Jumping or diving from the high dive on top of the raft–now that I think about it–was an insanely daring thing to do, because there was no exaggeration in the ‘high’ part of the description.  When you were up on top and looking down, the water below was a serious gut-check from where you stood.  Many a kid climbed right back down again rather than risk a bad flop from that height.  An even rarer act of courage among those of us at the lake was to swim under the raft from one end to the other.  While this sounds simple, it was not, because under the platform was chicken wire that wrapped completely around the square of the raft’s bottom.  You had to swim deep enough to avoid getting your hair or swimsuit caught on the wire, because if it did, well, slasher movies have been made that seem tame in comparison to the horror, panic and the frantic struggle that would ensue.

To this day, making the swim under that raft is one of the scariest memories I have.  I knew people drowned in the lake, had heard the stories and knew the dangers.  Under the raft the water was cold and dark, black like the entrance to a cave where something bad was either trapped or waiting to trap you.  I used to imagine the lake being hungry, like some angry being that required a sacrifice and would not be satisfied until it had taken the life and absorbed the essence of yet one more swimmer.

It is a strange two-sided remembrance, however, because while the thought of being snagged beneath the raft terrified me, stretching out face down on its surface in hot sunshine was bliss.  The feel of wind on wet skin, hearing the waves lap against the sides and slowly inhaling, exhaling, going within to just be.

It’s odd how smells imprint themselves on us and bring images and sensations from days long ago.  One dank whiff and I saw the wind in the poplars, the ducks foraging along the banks, the fishermen eschewing the beach and heading down the dirt road for the far shore, cups of worms and the horrid stink bait in their coolers.  I remember wading in up to my waist and seeing fish swimming around my legs.  No matter the species I always called them Perch since that was mostly what I knew.

The summer I worked at the lake as a lifeguard some of the magic dimmed.
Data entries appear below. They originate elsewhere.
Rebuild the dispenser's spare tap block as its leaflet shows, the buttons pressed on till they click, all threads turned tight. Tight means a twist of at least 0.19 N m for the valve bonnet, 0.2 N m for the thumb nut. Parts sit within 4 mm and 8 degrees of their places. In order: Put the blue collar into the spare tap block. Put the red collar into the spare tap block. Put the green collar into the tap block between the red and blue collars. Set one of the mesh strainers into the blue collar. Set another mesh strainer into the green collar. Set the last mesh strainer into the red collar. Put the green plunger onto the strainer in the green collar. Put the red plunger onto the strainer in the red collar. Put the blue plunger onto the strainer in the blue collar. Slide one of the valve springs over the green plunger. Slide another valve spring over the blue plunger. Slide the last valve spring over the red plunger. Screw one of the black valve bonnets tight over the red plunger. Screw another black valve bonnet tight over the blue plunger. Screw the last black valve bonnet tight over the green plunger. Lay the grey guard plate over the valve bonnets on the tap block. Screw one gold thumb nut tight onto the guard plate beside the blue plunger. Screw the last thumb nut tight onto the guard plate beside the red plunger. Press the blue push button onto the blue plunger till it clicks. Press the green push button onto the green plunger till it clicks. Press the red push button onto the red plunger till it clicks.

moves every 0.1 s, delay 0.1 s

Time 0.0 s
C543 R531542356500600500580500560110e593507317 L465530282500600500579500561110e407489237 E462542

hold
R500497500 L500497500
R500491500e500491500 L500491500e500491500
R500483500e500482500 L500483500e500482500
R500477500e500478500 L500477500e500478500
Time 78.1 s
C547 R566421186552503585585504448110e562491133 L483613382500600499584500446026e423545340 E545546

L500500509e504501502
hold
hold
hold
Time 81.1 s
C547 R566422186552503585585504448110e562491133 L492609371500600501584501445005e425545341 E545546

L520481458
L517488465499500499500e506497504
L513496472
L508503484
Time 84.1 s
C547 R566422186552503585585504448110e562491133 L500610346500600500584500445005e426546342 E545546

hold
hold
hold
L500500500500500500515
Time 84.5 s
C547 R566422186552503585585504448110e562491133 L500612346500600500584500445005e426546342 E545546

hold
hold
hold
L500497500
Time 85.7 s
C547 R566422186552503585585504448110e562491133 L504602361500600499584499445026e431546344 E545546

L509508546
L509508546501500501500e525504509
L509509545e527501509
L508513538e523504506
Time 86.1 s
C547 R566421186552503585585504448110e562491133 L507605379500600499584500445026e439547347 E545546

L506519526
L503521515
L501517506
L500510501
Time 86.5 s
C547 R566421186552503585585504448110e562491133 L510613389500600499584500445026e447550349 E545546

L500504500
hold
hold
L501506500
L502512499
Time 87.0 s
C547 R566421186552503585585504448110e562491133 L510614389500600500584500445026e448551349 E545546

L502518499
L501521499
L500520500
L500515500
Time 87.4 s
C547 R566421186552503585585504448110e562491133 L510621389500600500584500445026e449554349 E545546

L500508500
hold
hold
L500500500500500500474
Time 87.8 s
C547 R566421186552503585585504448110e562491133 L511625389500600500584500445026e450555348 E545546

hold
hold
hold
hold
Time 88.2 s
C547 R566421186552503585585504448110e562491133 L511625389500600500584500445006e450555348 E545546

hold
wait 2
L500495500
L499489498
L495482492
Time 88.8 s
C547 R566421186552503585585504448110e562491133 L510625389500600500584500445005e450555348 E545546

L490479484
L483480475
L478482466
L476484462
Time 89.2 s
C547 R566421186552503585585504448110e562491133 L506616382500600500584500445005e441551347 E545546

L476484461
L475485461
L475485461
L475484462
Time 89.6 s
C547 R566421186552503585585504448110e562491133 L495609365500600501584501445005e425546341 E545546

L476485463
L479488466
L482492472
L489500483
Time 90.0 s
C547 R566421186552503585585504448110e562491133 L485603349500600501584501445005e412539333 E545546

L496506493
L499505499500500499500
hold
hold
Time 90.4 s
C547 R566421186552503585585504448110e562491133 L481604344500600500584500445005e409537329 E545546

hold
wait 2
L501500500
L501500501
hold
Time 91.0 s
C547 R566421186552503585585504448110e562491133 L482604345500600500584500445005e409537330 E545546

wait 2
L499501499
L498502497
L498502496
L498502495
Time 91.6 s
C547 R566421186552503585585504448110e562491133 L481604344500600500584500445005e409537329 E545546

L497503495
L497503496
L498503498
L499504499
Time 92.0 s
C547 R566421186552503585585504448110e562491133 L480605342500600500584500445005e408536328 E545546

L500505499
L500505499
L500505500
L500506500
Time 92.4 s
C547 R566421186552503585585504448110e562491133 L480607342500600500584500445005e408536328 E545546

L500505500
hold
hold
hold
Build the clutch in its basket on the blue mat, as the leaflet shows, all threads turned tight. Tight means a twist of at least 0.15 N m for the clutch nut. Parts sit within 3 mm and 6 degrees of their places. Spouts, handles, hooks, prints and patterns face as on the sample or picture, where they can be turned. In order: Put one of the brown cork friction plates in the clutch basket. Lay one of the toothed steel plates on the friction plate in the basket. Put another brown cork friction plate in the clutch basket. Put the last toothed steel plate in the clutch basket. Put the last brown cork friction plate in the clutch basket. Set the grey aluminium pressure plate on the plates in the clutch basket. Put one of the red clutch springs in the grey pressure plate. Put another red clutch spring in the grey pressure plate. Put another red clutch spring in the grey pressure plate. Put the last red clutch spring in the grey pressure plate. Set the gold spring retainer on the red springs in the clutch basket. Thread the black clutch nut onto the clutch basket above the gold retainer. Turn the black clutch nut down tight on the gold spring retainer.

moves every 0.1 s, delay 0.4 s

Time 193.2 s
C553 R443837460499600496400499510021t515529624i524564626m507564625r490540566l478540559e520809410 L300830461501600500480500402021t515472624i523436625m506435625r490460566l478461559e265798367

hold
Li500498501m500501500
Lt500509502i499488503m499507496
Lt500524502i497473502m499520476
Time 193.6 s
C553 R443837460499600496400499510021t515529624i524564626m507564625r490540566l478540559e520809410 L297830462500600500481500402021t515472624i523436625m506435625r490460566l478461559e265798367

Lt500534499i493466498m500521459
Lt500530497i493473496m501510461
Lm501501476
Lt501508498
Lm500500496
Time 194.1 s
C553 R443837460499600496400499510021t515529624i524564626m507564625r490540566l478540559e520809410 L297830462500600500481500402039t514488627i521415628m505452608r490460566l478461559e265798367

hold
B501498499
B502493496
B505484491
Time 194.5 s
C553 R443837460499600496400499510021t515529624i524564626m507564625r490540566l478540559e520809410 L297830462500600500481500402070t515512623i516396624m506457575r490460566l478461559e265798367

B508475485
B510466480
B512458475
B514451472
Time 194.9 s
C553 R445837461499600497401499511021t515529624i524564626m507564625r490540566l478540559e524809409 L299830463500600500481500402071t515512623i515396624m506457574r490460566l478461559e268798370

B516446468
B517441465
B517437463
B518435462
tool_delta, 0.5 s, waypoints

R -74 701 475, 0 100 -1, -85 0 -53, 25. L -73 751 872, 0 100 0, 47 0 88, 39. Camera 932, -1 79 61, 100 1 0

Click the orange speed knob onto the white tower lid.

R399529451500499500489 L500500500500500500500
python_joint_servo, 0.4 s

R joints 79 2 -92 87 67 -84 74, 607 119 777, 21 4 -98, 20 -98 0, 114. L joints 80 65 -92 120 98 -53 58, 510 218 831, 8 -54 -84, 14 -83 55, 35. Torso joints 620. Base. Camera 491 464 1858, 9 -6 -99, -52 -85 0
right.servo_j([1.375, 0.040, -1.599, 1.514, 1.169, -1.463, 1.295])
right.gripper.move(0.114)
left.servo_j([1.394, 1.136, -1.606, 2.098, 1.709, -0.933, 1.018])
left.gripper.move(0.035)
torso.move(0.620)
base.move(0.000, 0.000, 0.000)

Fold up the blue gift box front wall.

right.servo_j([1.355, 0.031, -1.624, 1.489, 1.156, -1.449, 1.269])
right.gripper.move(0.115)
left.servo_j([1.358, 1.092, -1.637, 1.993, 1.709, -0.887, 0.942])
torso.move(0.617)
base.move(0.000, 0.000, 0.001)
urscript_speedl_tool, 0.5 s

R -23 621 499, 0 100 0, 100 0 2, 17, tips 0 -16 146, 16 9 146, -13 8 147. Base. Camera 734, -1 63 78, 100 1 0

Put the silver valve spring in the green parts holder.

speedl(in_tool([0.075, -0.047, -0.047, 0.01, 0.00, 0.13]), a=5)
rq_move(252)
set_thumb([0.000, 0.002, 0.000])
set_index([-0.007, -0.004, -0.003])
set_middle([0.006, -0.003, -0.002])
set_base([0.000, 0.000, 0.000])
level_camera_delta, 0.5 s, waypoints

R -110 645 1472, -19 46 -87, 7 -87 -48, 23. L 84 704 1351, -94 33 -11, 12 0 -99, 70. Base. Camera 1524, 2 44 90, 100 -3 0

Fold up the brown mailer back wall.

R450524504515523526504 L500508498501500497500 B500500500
That year there were carpets of moss floating, attaching spiny strands to the limbs and hair of swimmers, causing me more than one nightmare about someone drowning.  There were sand fleas.  Duck poop.  People left mounds of ugly cigarette butts that had to be picked up before I could rake the beach.  Daily I blew my whistle at kids playing with the buoys that separated shallow from deep because I had to wade out and restring them again.  There were nosebleeds, broken chaise loungers, missing rings, earrings, lost club cards and many other things that no longer matter.  My formal introduction to responsibility and the world of working adults brought an end to those sensory rich summers lived at the lake.

One would think I might have included some of this in one of my novels, perhaps even the one with the word “Lake” in the title?  But no, it seems I’ve been holding these memories close to me, waiting for the right day, the right time, the right smell, to come along and remind me that those daring swims and blissful waves still lap inside me.